Cellino was targeted again by the away end at Charlton, albeit sporadically, and he was caught on camera outside the stadium gesticulating and imploring those listening to him – predominantly Charlton fans protesting against Duchatelet – to “support the f****** team.”

The Italian was also reported to have appeared in United’s dressing room at half-time, in a repeat of events at QPR last month.

According to several sources, at Loftus Road Cellino stood without saying a word as Evans reorganised his team.

His input at The Valley, if any, was not clear but Evans seems thoroughly untroubled by his owner’s close proximity.

The Scot made a substitution a few minutes into the second half, replacing Scott Wootton with Gaetano Berardi.

Wootton had been booked at the very start of the match after felling Ricardo Vaz Te with a poorly-timed tackle.

“He (Wootton) said ‘why are you bringing me off?’” Evans revealed. “I said ‘you’re on a yellow and you might get a red so shut up!’

“He just smiled and if I could turn the clock back and see our total dominance, I might not have made that change. He wouldn’t have done much tackling because all the play was around Charlton’s box.”

Leeds were considerably better in the second half and better with Berardi on the field.

In the first, Charlton found the means of piercing Evans’ defence infrequently but dangerously.

Vaz Te stabbed an early shot from a tight angle inches wide of Silvestri’s far post.

Soon after, Ademola Lookman drew a two-handed parry from Silvestri with a strike from 20 yards.

Alex Mowatt’s free-kick – tame by his usual standards and saved comfortably – was United’s only troublesome effort.

“In the first half there’s nothing in it,” Evans said. “We’ve not played particularly well. We were trying to flick things on and find passes that weren’t there and we looked half-a-yard off it compared to Hull last week. But the second half was even better than the first half last week.”

Only once did Evans fear that Leeds were about to get picked off, when a pass into their box on 70 minutes was left by everyone and fell kindly to Vaz Te.

The forward toe-poked the ball to Silvestri’s left but the keeper reacted brilliantly, diving to push it wide.

“He came up with a fingertip save which was world-class for me,” Evans said. “I was expecting (Vaz Te) to score. But if we’d had left here with no points I’d have seen the Charlton players and staff leave with balaclavas. That’s how bad a robbery it would have been.”

For Leeds, chances came and went.

Cook and Adeyemi had the best of them but Dallas failed by inches to lay a tap-in on a plate for Cook and then saw Charlton keeper Stephen Henderson block his low shot at the near post.

An Adeyemi volley forced Henderson to push it off his goalline but Adeyemi’s earlier chance was the one.

There were looks of astonishment everywhere as his point-blank flick brushed off a post and into the advertising hoardings. The midfielder held his head in his hands.

Evans was frustrated by that and annoyed to lose Berardi in injury-time to an ankle injury which saw the defender leave the pitch on a stretcher.

It will hardly help to resolve the debate over who United’s boss should be playing at right-back.

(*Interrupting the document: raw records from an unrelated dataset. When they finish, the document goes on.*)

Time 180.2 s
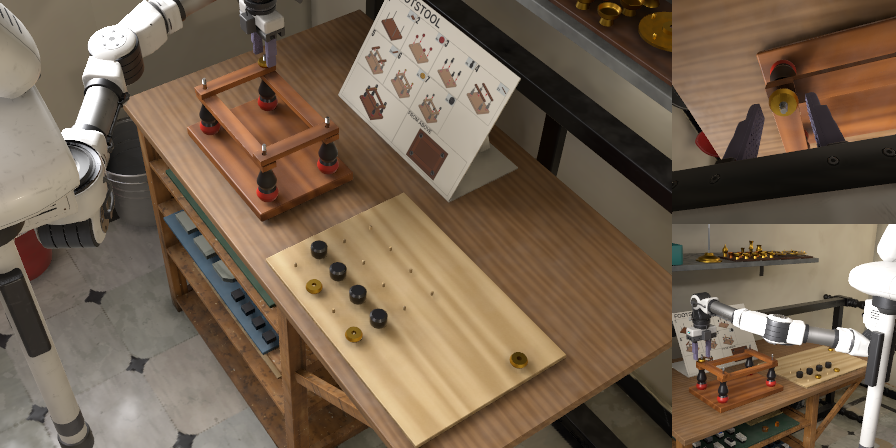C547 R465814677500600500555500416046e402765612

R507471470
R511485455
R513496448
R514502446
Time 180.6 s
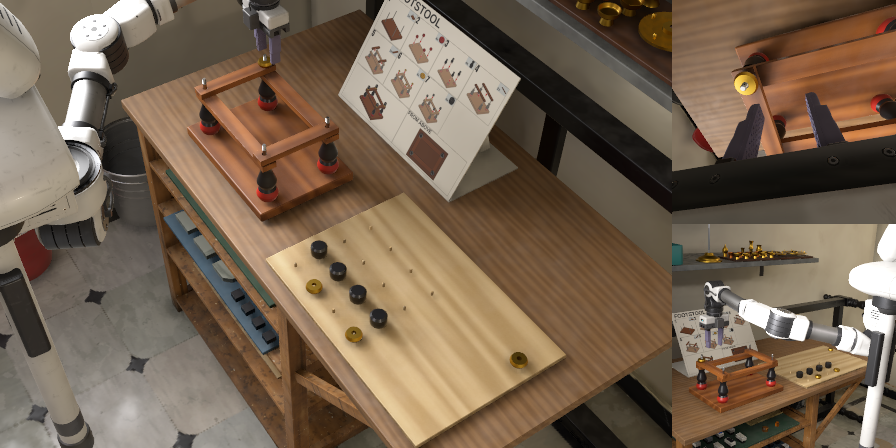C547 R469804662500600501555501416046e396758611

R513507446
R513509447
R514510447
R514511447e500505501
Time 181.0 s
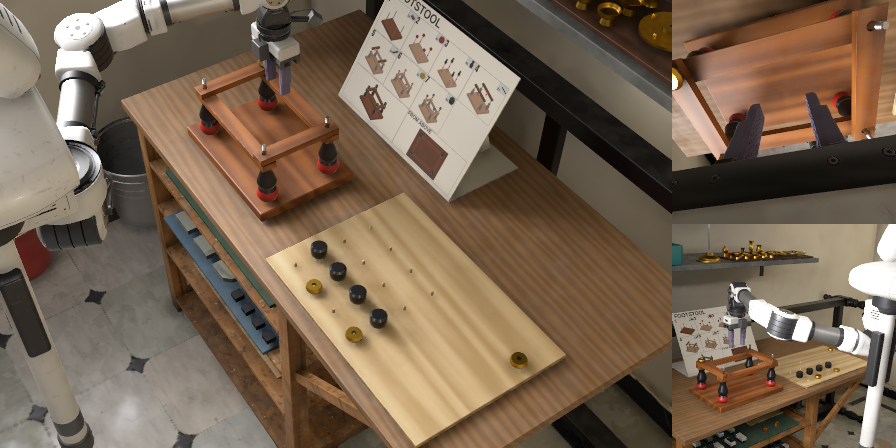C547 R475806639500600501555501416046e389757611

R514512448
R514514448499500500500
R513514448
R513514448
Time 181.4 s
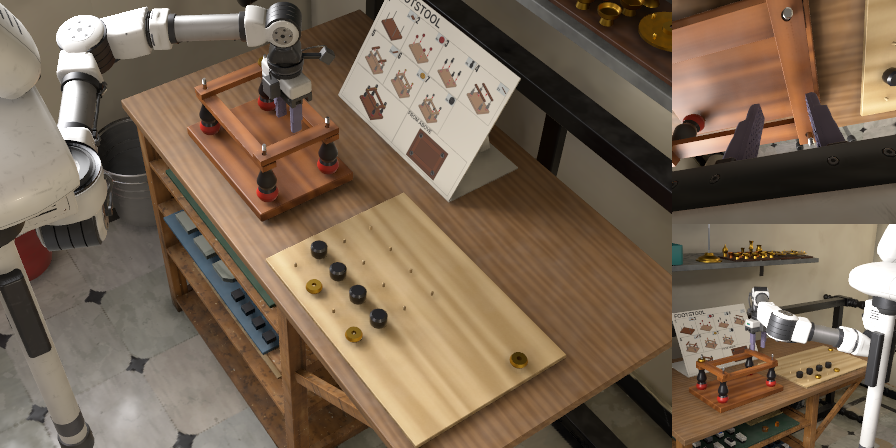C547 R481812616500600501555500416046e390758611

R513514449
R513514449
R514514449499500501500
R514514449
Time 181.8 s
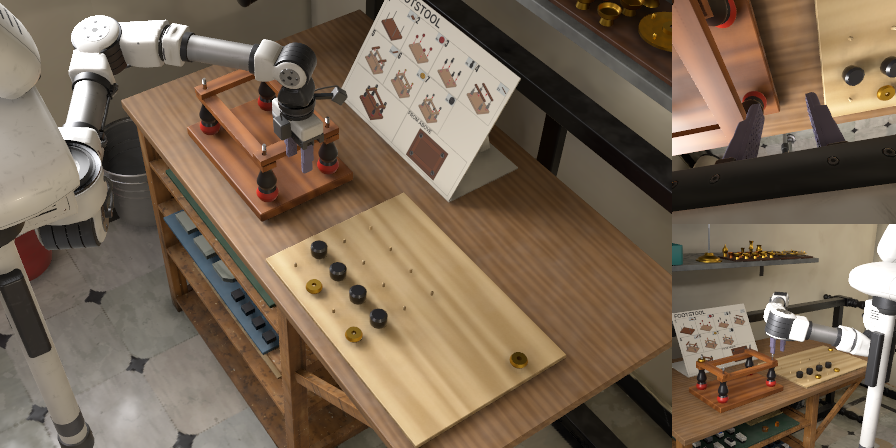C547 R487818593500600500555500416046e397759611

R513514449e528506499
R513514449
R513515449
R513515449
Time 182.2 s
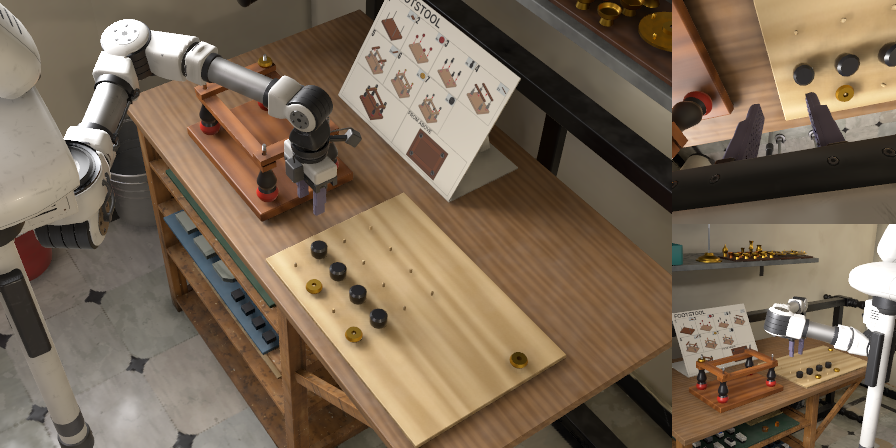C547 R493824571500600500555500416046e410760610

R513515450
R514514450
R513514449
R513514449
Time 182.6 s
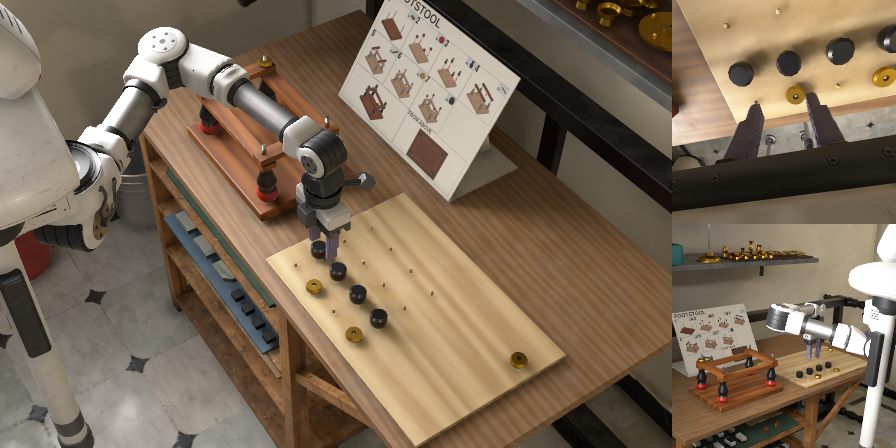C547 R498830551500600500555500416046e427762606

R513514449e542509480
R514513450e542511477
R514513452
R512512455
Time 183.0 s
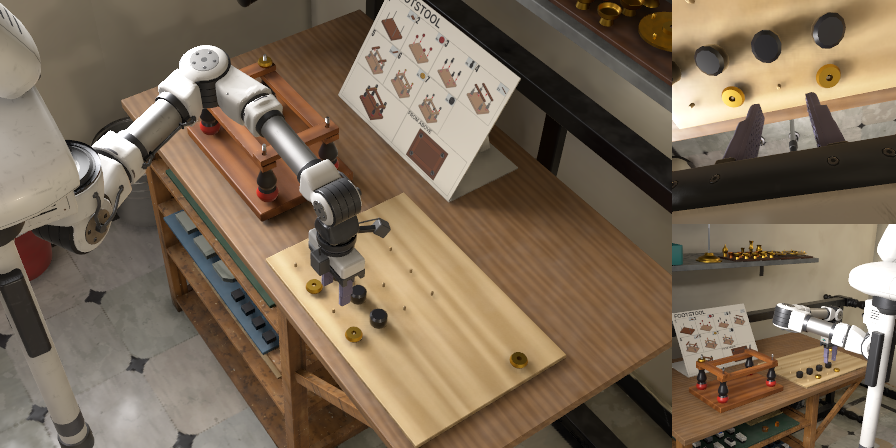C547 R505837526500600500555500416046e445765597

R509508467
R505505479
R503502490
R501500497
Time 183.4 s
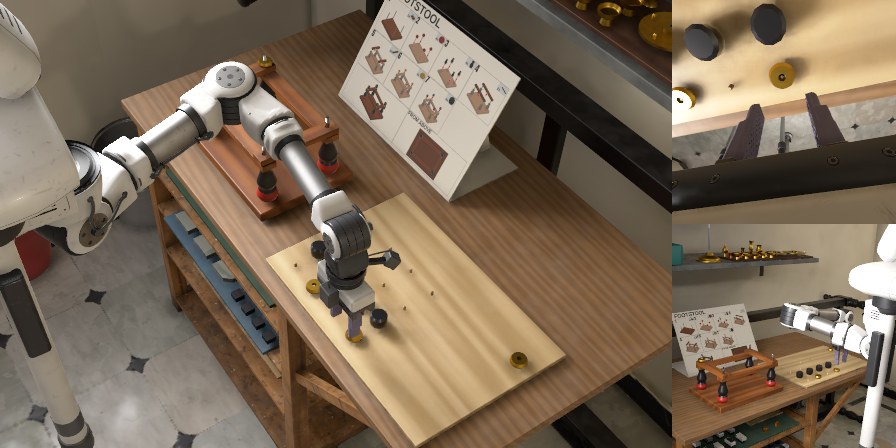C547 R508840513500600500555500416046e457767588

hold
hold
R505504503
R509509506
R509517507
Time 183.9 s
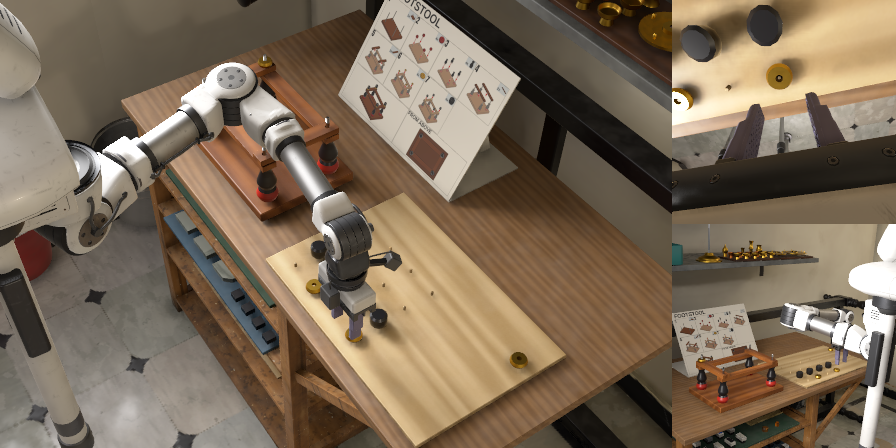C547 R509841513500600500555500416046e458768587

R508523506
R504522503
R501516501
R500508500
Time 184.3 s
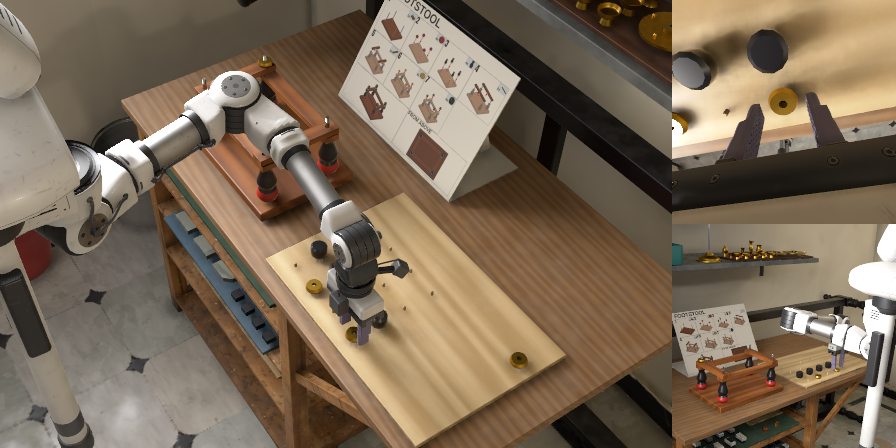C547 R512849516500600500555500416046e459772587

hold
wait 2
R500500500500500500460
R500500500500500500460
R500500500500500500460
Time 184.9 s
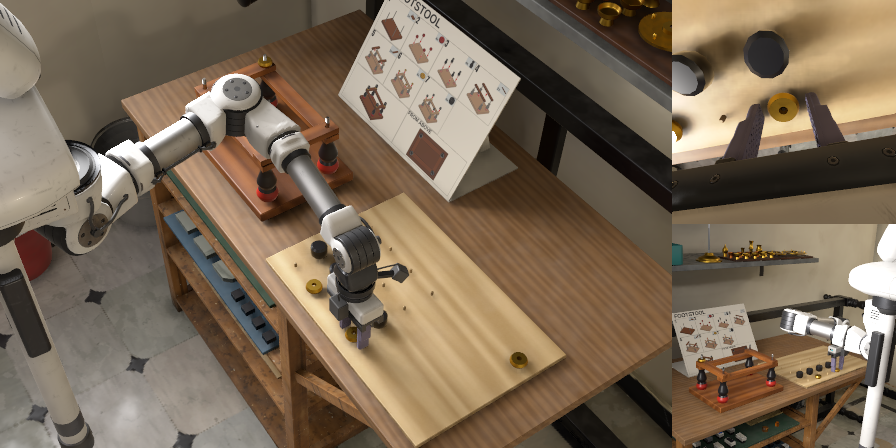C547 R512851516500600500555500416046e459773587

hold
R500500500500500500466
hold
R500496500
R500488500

But Evans was pleased to be leaving London with the confident belief that his players had not short-changed their crowd in the way that they did at QPR, a day of anger and recriminations.

“I said to the players ‘look at the difference with the supporters today compared to two weeks ago at Loftus Road’, Evans said. “They’re with you. Why? Because you’re playing for the shirt and the badge. You’re representing them. They’ve seen their team put in a performance.”

In the second half there was no denying that.